Îles Loyauté : Ouvéa

29 septembre 2017

Ouvea - Pont Mouli

La belle Ouvéa est atteignable par avion, à partir de Nouméa ou de Lifou. Quittant Lifou dans un beau coucou, je me délecte du spectacle que je survole : une magnifique île bordée d’une eau incroyable. Ce tableau est à nouveau idyllique !
L’atterrissage a lieu après un petite demi-heure de vol. Je suis à nouveau sans planning mais retrouve ici aussi un couple rencontré quelques jours aupravant relais de Bella.

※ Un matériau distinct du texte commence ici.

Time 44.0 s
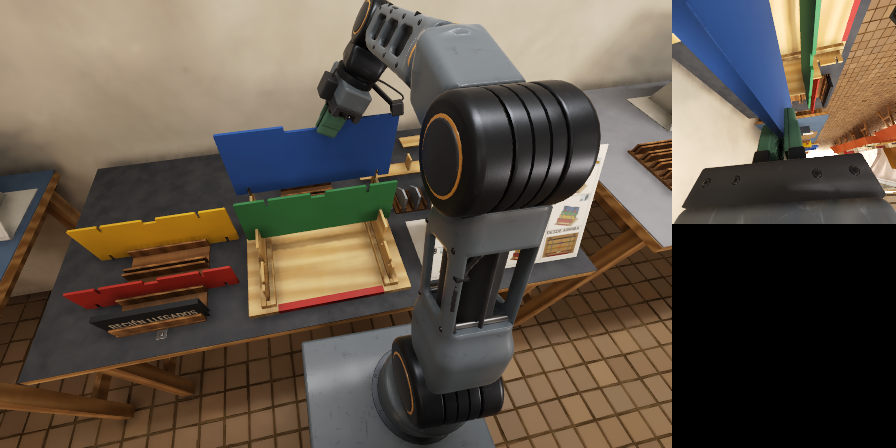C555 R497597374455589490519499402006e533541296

Ouvea - Falaise de LekinyJe prends leur navette et choisi de m’arreter au premier stop, placés près de 2 sites à voir que sont les falaises de Lekiny et le fameux pont Mouli.
Le camping est spartiate mais les croquants le gérant accueillant, du moment que l’on fait l’effort.
Je plante ma tente et décide de me diriger vers le pont. Je me retrouve sans voix.

Ouvea - Pont Mouli

La notion du paradis sur papier glacé. Vous savez, ce que l’on cultive dans nos inconscients via l’apport des médias, des discussions de ces lieux de vacances trop touristiques. Cette plage part ci, ces cocotiers par là.
Je n’ai jamais vraiment été éduqué à cela. D’une car je n’ai connu de véritable vacance en dehors de la maison familliale que sur le tard (des escales sur Paris mises à part) et de deux parce que j’ai sans doute une répugnance naturelle à me caler au moule social et leurs idéaux et autres critères (inéxistant) de jugement.
Ouvea - Pont vu de la PlageMais je dois avouer ici, qu’en effet, le décors planté vaut des points : les photos se suffisent à elle-mêmes, n’est-il pas ?

Je passerai des heures la bas, sur ce pont, à observer. Mes amies les raies sont de retour, elles font même des jumps : je suis obnubilé ! Quelques tortues, de ci de là, daignent montrer le bout de leur nez ou de leur carapace. Des poissons multi-color se baladent, certain sautent, d’autres se déplacent avec leurs copains ou bien d’autres draguent le fond.
Facile de se laisser absorber par ce tableau !

Ouvea - Sunset

Et au final, je passserai les 3/4 de mon temps ici. À parler aux étrangers, à observer ou alors, à rester seul, à profiter des levés-couchés de soleil. C’est d’un banal, d’un classique, et ça me plait.
Mais cela n’enlève pas qu’il y a facilement de quoi s’ennuyer. Car au delà d’un cadre magnifique, il n’y a rien. La pèche ? Peu pour moi. Un poil de balade ? Les falaises, la pointe sud, les plages, quelques trous d’eau. Cela est un peu fade face à cette vision.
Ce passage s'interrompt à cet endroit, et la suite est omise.